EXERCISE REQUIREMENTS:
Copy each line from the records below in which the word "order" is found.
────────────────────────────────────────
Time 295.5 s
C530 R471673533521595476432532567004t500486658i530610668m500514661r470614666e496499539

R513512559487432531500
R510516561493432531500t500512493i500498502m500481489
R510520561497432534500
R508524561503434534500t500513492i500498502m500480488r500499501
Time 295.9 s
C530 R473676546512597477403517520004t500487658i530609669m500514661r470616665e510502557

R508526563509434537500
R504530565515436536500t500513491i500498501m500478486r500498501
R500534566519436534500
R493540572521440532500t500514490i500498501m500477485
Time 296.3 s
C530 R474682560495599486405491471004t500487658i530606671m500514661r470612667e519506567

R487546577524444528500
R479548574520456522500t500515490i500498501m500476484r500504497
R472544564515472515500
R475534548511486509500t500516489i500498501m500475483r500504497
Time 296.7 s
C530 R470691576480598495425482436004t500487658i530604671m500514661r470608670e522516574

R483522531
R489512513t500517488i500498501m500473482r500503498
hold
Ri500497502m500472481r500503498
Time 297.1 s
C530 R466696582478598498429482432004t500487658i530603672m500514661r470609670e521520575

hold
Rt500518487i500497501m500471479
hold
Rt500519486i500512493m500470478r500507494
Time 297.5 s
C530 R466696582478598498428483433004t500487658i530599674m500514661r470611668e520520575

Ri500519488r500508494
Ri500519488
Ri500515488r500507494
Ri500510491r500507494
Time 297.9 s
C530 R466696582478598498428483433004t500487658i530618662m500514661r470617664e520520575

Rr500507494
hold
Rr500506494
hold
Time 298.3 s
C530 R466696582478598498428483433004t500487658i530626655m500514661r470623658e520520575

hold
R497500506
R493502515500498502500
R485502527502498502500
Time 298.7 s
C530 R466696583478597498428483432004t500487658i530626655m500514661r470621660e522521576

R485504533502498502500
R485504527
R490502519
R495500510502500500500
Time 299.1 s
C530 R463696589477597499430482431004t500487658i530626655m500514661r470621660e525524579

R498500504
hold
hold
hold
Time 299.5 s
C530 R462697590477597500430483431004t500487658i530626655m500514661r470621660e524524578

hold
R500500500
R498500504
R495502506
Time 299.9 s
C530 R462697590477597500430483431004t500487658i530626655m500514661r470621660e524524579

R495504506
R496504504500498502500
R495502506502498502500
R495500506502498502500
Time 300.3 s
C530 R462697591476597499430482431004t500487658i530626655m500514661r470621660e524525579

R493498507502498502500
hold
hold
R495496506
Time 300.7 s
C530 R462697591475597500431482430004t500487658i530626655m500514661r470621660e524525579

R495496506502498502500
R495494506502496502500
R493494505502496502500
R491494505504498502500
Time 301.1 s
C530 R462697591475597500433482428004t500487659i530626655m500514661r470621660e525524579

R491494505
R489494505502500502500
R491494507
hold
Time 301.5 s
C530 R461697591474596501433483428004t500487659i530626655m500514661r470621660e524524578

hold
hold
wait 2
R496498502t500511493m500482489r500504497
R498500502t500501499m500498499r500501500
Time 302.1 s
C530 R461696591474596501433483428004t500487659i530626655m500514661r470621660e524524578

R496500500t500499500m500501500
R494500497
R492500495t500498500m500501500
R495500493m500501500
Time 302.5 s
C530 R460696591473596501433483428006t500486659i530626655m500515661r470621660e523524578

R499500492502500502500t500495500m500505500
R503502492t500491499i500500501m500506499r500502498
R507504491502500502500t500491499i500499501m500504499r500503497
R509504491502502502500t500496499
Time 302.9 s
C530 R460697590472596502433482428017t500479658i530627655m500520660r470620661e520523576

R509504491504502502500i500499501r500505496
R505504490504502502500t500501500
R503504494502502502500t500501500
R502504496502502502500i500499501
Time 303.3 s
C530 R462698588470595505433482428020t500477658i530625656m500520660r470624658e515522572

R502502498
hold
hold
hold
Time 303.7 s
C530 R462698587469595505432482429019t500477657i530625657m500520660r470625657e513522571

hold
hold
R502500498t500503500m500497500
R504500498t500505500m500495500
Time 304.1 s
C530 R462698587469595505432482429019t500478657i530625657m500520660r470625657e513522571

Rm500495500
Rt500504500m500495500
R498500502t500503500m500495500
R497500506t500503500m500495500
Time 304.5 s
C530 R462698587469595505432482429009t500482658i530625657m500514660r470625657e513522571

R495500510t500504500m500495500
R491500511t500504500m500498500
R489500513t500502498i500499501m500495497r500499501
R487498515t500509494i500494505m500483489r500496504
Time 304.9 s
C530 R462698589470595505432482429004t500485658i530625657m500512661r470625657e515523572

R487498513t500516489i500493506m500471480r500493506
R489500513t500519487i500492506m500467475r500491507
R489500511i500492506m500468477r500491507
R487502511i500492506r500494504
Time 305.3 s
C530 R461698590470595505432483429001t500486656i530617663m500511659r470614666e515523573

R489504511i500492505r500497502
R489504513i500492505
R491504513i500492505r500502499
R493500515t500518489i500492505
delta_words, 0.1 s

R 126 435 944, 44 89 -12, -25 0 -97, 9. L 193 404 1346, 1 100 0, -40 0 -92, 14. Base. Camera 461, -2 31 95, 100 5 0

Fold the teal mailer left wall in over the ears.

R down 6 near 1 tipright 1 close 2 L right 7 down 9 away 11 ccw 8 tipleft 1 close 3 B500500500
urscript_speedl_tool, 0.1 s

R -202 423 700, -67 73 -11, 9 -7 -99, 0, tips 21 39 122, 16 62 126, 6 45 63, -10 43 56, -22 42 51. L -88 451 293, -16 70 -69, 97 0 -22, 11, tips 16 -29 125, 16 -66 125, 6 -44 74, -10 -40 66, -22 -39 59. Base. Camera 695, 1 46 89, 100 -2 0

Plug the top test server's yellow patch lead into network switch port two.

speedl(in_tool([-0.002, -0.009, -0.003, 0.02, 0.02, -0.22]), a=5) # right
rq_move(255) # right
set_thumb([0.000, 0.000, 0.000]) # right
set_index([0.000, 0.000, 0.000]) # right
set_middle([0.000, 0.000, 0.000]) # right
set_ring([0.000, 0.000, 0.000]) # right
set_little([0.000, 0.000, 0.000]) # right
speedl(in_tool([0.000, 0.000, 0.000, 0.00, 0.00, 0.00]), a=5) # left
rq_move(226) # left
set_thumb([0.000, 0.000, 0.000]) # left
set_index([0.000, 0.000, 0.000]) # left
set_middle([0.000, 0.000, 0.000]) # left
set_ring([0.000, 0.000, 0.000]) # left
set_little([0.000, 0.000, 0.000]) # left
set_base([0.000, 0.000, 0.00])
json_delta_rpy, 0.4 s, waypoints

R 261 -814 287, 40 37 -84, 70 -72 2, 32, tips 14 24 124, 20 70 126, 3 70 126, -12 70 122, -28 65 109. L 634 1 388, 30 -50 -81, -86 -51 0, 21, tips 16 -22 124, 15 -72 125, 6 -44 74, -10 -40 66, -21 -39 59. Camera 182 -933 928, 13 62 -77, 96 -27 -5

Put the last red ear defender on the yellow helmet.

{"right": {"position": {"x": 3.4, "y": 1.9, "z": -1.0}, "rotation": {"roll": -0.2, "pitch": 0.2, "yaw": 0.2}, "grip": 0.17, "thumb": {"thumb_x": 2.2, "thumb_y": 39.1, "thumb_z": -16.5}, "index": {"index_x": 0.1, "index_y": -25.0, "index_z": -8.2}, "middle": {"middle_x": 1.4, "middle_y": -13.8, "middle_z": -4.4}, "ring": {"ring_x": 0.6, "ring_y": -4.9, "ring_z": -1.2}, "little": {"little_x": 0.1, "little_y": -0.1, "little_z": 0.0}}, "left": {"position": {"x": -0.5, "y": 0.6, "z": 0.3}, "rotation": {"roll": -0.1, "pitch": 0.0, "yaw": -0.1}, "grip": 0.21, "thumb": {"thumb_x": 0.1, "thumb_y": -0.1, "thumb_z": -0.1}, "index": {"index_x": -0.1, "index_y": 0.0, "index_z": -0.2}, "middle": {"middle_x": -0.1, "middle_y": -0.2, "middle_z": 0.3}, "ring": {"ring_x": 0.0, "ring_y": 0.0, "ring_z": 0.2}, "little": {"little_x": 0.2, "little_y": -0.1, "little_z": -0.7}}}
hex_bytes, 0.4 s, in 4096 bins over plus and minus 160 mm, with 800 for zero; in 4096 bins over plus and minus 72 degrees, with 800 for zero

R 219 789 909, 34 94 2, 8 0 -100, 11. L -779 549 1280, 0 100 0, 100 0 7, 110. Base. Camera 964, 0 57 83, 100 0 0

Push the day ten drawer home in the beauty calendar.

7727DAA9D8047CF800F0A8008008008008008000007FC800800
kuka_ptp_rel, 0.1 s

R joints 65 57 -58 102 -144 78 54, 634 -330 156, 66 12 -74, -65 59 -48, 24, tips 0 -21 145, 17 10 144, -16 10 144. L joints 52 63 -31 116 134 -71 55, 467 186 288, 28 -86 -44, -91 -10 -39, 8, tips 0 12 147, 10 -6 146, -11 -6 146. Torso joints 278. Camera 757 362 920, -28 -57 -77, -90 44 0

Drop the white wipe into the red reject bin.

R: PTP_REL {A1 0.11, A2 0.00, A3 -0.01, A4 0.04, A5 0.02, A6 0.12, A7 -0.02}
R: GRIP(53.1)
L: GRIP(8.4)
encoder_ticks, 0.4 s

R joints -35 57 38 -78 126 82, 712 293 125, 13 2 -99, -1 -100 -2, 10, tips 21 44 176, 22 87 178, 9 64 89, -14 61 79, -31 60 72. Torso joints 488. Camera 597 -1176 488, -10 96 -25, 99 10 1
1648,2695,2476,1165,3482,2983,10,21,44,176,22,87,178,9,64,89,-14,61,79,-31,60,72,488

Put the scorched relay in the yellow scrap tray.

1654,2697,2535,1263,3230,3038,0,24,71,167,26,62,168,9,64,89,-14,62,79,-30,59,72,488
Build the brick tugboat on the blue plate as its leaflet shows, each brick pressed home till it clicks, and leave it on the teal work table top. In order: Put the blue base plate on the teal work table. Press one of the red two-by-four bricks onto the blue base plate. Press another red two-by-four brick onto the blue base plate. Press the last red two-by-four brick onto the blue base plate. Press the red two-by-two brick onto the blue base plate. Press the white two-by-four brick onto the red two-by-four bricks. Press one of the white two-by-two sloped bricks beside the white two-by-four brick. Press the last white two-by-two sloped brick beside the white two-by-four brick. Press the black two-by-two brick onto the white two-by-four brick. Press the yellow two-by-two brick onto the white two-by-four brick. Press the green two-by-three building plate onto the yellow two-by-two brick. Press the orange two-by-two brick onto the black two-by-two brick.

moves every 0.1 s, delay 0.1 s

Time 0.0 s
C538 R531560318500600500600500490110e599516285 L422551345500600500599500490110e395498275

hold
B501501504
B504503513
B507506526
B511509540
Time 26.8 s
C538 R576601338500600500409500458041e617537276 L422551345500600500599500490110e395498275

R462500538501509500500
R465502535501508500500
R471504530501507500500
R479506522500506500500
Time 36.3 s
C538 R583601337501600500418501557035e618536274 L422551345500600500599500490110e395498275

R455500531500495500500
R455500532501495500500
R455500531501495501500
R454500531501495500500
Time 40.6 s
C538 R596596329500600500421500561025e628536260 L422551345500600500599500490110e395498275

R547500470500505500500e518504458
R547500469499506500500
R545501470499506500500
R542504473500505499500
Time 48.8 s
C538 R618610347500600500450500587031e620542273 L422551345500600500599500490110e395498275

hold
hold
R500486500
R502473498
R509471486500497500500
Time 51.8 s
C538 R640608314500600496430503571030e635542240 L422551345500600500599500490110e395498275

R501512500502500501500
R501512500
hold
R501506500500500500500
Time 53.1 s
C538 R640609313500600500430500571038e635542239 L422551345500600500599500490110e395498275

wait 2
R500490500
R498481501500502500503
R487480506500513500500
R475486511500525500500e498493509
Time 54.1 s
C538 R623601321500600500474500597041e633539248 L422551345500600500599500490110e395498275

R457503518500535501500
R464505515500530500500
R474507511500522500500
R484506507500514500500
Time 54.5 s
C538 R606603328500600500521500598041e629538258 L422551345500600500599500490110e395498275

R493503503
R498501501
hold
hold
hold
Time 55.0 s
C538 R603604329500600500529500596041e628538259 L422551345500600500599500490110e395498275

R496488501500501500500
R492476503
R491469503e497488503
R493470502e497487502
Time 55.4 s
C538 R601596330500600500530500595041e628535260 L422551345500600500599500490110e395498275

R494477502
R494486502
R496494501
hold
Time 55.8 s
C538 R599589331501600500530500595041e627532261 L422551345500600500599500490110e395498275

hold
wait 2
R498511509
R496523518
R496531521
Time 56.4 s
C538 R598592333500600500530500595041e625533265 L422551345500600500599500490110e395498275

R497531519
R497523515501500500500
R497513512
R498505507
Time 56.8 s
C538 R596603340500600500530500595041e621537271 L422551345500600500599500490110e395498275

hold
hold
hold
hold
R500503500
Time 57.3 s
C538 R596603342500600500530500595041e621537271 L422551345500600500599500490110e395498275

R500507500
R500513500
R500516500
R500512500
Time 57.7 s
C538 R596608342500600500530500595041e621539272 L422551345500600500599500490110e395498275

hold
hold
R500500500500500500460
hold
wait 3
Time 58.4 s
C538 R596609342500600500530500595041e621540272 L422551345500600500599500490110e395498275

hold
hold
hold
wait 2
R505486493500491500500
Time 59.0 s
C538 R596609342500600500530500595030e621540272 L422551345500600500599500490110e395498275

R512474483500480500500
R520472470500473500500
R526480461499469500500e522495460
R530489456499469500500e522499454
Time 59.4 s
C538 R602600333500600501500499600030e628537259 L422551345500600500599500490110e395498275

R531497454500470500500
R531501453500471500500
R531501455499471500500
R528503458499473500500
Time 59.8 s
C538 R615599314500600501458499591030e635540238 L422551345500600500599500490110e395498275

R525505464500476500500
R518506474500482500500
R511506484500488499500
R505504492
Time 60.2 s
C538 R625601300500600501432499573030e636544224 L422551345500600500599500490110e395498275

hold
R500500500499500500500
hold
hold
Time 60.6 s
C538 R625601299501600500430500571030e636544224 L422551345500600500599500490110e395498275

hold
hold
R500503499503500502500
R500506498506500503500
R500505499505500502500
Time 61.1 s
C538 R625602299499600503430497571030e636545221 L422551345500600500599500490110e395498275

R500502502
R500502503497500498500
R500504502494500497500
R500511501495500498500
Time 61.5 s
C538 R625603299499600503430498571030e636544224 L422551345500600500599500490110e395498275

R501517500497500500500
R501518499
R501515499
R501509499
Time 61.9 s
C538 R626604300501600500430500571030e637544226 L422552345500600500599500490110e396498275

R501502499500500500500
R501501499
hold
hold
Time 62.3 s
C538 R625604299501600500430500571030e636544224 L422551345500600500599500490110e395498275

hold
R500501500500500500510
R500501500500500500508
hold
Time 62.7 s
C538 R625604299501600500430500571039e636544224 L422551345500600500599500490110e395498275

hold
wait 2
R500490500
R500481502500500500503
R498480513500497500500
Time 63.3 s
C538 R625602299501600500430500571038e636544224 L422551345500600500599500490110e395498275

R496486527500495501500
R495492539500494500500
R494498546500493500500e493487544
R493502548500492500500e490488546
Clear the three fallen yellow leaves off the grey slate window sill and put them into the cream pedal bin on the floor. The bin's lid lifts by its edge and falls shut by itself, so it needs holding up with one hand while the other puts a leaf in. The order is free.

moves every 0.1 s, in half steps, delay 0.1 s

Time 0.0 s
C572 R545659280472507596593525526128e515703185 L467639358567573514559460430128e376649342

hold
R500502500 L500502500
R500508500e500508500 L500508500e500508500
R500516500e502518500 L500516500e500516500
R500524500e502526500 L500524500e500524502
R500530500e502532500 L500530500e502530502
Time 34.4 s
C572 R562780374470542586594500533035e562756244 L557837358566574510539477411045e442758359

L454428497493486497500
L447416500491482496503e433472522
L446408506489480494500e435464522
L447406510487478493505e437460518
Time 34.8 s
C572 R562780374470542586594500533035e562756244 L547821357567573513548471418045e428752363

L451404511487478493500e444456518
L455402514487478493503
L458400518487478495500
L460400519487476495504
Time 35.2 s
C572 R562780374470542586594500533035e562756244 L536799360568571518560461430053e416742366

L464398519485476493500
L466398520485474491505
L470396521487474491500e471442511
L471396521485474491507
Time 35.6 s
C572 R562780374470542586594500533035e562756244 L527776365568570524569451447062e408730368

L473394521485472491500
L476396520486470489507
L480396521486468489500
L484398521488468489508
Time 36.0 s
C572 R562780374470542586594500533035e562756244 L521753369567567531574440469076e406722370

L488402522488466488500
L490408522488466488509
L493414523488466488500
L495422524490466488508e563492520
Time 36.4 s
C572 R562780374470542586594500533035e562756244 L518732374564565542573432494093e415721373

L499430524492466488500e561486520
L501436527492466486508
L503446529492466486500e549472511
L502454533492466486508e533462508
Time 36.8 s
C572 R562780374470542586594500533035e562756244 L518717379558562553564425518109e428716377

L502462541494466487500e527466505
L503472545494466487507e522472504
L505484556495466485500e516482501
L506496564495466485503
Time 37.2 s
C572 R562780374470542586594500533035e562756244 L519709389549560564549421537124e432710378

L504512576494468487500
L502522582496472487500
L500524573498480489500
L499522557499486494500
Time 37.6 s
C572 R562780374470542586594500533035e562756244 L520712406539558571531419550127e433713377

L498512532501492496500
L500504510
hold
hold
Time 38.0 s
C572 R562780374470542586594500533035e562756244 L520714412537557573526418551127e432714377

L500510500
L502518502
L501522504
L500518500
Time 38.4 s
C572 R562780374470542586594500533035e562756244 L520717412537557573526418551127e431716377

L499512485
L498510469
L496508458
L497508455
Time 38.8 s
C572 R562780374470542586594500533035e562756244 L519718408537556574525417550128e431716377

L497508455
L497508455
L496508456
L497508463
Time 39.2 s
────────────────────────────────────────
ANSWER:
Build the brick tugboat on the blue plate as its leaflet shows, each brick pressed home till it clicks, and leave it on the teal work table top. In order: Put the blue base plate on the teal work table. Press one of the red two-by-four bricks onto the blue base plate. Press another red two-by-four brick onto the blue base plate. Press the last red two-by-four brick onto the blue base plate. Press the red two-by-two brick onto the blue base plate. Press the white two-by-four brick onto the red two-by-four bricks. Press one of the white two-by-two sloped bricks beside the white two-by-four brick. Press the last white two-by-two sloped brick beside the white two-by-four brick. Press the black two-by-two brick onto the white two-by-four brick. Press the yellow two-by-two brick onto the white two-by-four brick. Press the green two-by-three building plate onto the yellow two-by-two brick. Press the orange two-by-two brick onto the black two-by-two brick.
Clear the three fallen yellow leaves off the grey slate window sill and put them into the cream pedal bin on the floor. The bin's lid lifts by its edge and falls shut by itself, so it needs holding up with one hand while the other puts a leaf in. The order is free.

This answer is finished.